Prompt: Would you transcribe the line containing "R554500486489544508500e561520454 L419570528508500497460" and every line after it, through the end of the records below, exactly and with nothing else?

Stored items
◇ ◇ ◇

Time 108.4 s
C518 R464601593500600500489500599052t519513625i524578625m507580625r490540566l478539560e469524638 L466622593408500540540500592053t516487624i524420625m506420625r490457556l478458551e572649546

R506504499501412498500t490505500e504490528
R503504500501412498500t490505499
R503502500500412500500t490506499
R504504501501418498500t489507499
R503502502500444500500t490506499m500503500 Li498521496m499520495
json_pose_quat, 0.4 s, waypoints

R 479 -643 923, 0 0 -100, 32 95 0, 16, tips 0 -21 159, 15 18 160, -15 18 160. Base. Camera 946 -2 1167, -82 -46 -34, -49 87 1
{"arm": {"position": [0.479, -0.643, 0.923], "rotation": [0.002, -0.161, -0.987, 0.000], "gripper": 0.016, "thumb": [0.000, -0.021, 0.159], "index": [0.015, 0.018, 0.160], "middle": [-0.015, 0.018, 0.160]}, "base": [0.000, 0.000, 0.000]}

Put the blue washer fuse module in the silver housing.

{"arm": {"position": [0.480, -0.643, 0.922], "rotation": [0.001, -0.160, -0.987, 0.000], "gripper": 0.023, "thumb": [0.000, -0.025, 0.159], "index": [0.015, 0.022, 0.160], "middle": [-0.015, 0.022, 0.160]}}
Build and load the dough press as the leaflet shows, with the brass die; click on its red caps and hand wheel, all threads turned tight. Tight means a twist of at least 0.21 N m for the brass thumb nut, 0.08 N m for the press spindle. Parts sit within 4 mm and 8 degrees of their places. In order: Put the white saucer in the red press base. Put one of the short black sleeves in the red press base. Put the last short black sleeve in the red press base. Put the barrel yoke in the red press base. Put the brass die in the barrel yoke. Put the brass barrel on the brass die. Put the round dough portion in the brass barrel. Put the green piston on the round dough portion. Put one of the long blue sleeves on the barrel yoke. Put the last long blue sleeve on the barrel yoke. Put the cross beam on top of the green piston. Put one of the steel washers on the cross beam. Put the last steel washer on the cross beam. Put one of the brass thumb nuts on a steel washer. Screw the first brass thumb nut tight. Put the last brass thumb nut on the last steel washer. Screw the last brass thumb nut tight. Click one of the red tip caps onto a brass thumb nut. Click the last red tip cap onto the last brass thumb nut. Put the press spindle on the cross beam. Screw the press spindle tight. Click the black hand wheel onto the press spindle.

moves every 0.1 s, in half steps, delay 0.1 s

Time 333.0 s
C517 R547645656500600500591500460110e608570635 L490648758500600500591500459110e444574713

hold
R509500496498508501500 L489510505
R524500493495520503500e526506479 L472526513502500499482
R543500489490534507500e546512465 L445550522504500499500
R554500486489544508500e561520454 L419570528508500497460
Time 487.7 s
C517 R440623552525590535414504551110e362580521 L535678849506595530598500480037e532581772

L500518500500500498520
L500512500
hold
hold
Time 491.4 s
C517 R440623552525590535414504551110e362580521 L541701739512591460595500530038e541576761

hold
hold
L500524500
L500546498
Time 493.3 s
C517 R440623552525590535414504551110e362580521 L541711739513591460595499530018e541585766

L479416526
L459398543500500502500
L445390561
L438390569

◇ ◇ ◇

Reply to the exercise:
R554500486489544508500e561520454 L419570528508500497460
Time 487.7 s
C517 R440623552525590535414504551110e362580521 L535678849506595530598500480037e532581772

L500518500500500498520
L500512500
hold
hold
Time 491.4 s
C517 R440623552525590535414504551110e362580521 L541701739512591460595500530038e541576761

hold
hold
L500524500
L500546498
Time 493.3 s
C517 R440623552525590535414504551110e362580521 L541711739513591460595499530018e541585766

L479416526
L459398543500500502500
L445390561
L438390569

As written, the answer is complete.